Let me just say: niacinamide itself is not known to be annoying; In fact, most people find it very tolerable, as opposed to strong acid or retinol. Rather, it is niacinamide overload which can create problems, as you do not need too much concentration to cut its benefits. “Most niacinamide studies use 2% to 5% ingredients,” wrote cosmetic chemists Victoria Fu and Gloria Lu previously for mbg. “There’s no reason to think that 30% niacinamide is six times more effective than 5% niacinamide. You’re more likely to irritate your skin with ultra-high concentrations than anything else.” While vitamin B is a favorite for strengthening skin barriers, an overdose can actually cause sensitivity, skin irritation and redness – but you should set it if you are stuck at 2 to 5% concentration.
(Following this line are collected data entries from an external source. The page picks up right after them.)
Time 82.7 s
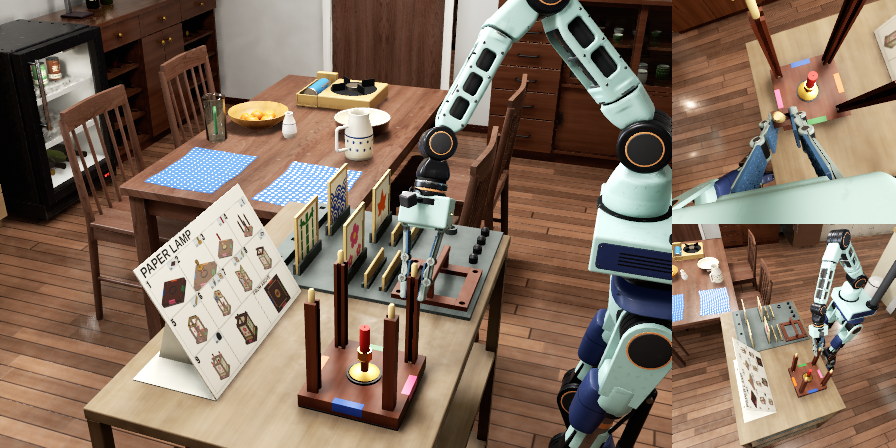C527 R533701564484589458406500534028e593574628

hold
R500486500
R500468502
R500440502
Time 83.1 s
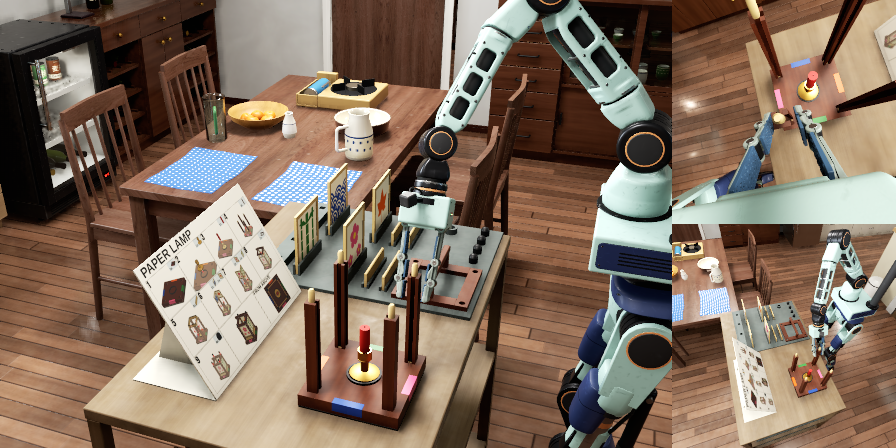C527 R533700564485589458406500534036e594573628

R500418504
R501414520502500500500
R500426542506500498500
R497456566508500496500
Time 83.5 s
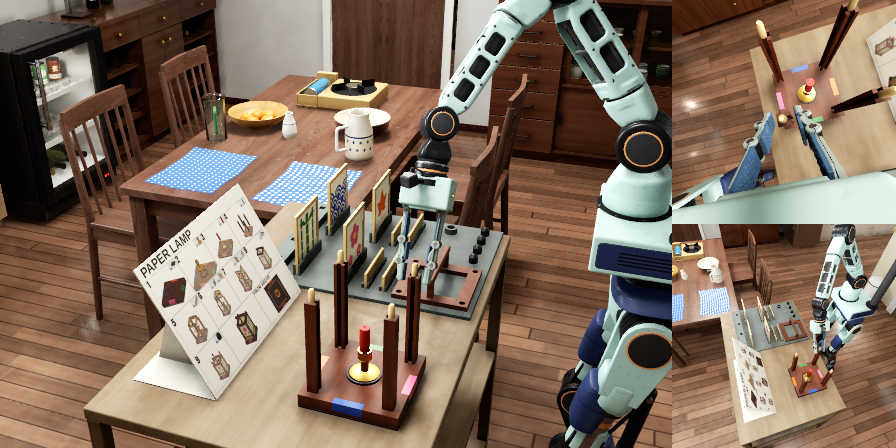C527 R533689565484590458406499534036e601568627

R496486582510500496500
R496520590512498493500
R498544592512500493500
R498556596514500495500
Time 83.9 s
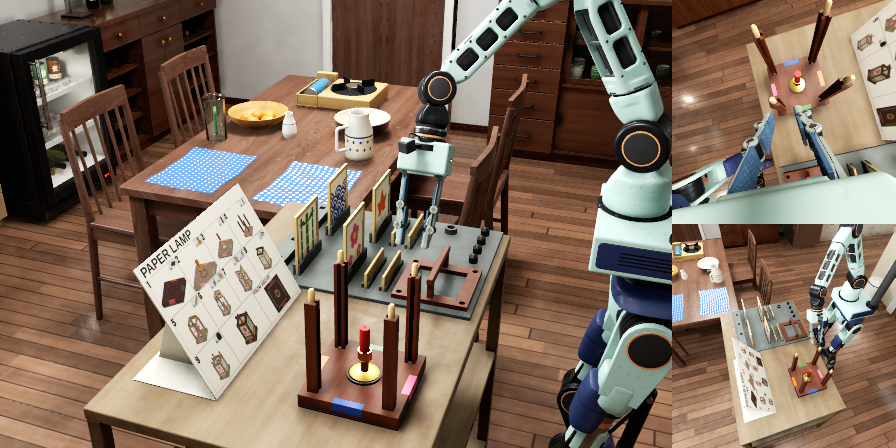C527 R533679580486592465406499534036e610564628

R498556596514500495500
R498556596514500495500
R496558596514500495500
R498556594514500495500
Here’s how things get complicated: Niacinamide has quickly become the crown jewel of skin care, its bundle of benefits (moisture! Oil control! Brightness!), And brands are making tremendous strides with it. “You can get more niacinamide than you think, because it’s included in many products,” Landrisina explained.
It’s one of the simplest active ingredients out there – it even combines well with the infamous glamorous vitamin C. “So brands often throw it into products as an extra,” Landrisina added But that “excess” of niacinamide can easily tip the scales from nutritious to irritating, especially if you unknowingly accumulate forms of vitamin B3.